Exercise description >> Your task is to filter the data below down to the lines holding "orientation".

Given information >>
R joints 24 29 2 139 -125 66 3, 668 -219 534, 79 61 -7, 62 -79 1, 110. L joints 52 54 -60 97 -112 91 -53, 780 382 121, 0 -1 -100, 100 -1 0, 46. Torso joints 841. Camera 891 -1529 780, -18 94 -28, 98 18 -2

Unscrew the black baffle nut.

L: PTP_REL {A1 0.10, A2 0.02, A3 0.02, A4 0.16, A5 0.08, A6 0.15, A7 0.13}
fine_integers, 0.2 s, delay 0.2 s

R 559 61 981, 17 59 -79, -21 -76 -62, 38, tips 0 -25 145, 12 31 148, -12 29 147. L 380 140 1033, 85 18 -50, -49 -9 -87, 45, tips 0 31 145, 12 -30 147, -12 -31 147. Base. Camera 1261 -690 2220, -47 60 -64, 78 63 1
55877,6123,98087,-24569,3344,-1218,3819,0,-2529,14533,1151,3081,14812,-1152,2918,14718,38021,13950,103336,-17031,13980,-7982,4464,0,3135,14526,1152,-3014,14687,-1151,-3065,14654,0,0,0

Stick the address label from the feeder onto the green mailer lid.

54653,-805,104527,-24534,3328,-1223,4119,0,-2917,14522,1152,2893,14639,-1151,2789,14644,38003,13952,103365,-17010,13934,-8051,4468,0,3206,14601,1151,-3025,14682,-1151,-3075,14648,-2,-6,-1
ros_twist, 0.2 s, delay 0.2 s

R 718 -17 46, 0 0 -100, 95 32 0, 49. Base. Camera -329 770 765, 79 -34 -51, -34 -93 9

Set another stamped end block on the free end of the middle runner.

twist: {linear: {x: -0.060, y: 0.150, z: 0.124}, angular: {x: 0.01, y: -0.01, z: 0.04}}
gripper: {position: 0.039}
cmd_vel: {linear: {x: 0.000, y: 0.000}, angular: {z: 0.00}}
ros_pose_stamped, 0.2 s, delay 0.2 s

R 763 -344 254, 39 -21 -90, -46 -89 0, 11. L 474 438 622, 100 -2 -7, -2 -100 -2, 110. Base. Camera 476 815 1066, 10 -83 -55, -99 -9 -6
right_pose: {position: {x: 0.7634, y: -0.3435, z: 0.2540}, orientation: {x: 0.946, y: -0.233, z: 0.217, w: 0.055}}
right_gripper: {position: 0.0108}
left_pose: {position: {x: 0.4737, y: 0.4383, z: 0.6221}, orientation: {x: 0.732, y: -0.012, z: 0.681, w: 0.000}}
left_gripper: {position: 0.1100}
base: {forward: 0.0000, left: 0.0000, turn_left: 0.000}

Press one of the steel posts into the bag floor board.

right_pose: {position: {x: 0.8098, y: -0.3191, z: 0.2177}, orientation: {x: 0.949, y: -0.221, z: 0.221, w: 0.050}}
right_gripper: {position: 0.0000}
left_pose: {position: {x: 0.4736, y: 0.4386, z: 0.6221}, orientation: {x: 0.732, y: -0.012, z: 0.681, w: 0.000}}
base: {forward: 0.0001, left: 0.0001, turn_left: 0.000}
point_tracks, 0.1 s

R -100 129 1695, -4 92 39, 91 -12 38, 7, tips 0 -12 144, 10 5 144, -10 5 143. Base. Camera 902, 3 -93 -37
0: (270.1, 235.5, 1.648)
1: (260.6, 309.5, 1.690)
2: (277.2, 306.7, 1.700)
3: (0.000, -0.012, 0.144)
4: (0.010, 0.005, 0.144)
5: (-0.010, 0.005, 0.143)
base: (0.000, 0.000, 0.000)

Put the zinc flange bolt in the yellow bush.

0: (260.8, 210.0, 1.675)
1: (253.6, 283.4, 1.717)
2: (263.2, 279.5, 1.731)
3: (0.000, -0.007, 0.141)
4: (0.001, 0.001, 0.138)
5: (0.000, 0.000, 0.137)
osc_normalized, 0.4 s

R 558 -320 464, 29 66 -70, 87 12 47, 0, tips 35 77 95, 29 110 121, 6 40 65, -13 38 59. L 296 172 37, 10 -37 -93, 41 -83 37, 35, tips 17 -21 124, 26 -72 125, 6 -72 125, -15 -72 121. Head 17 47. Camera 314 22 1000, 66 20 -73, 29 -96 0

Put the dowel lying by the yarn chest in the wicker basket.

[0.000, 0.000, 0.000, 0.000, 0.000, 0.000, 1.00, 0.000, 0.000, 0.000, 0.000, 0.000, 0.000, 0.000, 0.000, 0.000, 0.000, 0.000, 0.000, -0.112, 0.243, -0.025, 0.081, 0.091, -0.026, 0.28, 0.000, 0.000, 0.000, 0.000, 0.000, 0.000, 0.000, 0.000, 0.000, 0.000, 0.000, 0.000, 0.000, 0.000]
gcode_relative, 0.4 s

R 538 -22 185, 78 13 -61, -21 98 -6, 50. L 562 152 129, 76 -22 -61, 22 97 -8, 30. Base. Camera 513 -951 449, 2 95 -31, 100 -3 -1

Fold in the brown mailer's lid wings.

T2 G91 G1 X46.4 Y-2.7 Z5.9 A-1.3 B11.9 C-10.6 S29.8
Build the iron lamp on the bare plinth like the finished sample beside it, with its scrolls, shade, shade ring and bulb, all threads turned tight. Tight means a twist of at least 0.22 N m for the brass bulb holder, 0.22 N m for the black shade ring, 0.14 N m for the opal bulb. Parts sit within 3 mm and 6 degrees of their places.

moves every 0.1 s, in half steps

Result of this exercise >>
right_pose: {position: {x: 0.7634, y: -0.3435, z: 0.2540}, orientation: {x: 0.946, y: -0.233, z: 0.217, w: 0.055}}
left_pose: {position: {x: 0.4737, y: 0.4383, z: 0.6221}, orientation: {x: 0.732, y: -0.012, z: 0.681, w: 0.000}}
right_pose: {position: {x: 0.8098, y: -0.3191, z: 0.2177}, orientation: {x: 0.949, y: -0.221, z: 0.221, w: 0.050}}
left_pose: {position: {x: 0.4736, y: 0.4386, z: 0.6221}, orientation: {x: 0.732, y: -0.012, z: 0.681, w: 0.000}}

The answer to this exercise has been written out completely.